Taking a shower is second nature to most of us and can become an automatic response once the alarm clock goes off every day. In the very young and the very old, though, they may have to be reminded, cajoled and finally nagged to get the job done. While this is expected of children, you may have trouble reconciling yourself to the fact that mom or dad just don’t have this habit anymore, whether because they don’t get out as often and feel the need to bathe and change their clothes or other issues, such as safety concerns, memory loss or just a diminished sense of smell.

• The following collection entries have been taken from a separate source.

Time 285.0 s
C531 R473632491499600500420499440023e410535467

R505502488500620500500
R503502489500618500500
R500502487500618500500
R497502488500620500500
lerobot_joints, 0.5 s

You may be surprised that something that comes as second nature to most people is suddenly a battleground issue. Consider the fact that a shower may not be part of your elderly parent’s daily routine: they don’t have a job to go to, and the only reason they may have to bathe and look presentable is a doctor’s appointment or social engagement. If your parent has dementia, that throws an added element of memory into the mix: people with Alzheimer’s have long-term memory but very little in the short term; and if they only took a bath once a week in their childhood, this routine may replace the daily baths established in their adult years.

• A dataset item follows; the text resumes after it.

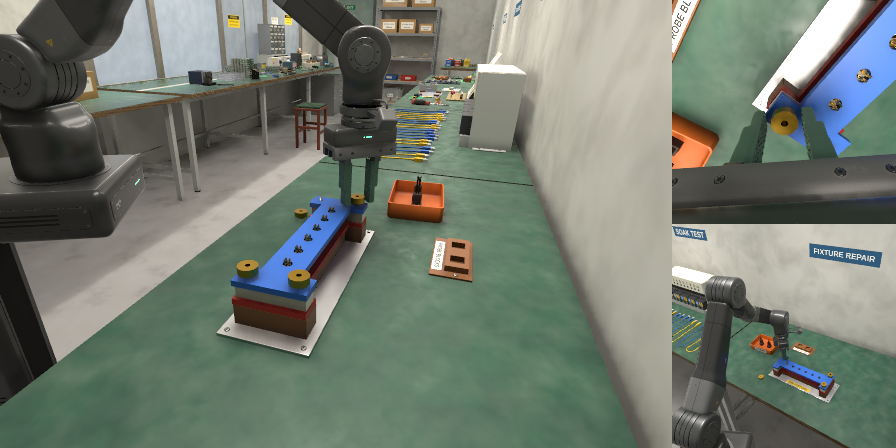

Although dry skin is common in the elderly, which may reduce the need for a daily bath or shower, hygiene is still part of keeping mom or dad healthy and happy. In the skin folds of unwashed areas, yeast cells can develop, which can lead to scaly, red patches under the armpits or in the groin area, with the potential to break down the skin and become sources of infection. Poor hygiene may also be keeping someone, who was formerly social and assiduous in keeping their medical or hair appointments, increasingly isolated from activities they once relished or that were essential to their well-being. At this point personal hygiene becomes a question of physical, as well as mental health, to maintain one’s independence.
Broaching this topic to your elderly parent may be a source of embarrassment to you, and you may have put it off for this reason. Or if the subject was raised, it was considered nagging by your mom or dad, a definite role reversal, especially for those in the “sandwich generation,” who are suddenly confronted with two sets of dependents: their children and their parents. Those with Alzheimer’s or age-related dementia may have distorted reasoning when it comes to taking a bath: they may be afraid that they’ll melt once the water hits them or be sucked down the drain. If this is the case, you can’t reason with them sensibly as you would a child: “Gosh, when’s the last time you had a bath? Phew, you’re a little stinkie. Let’s go get you a shower.”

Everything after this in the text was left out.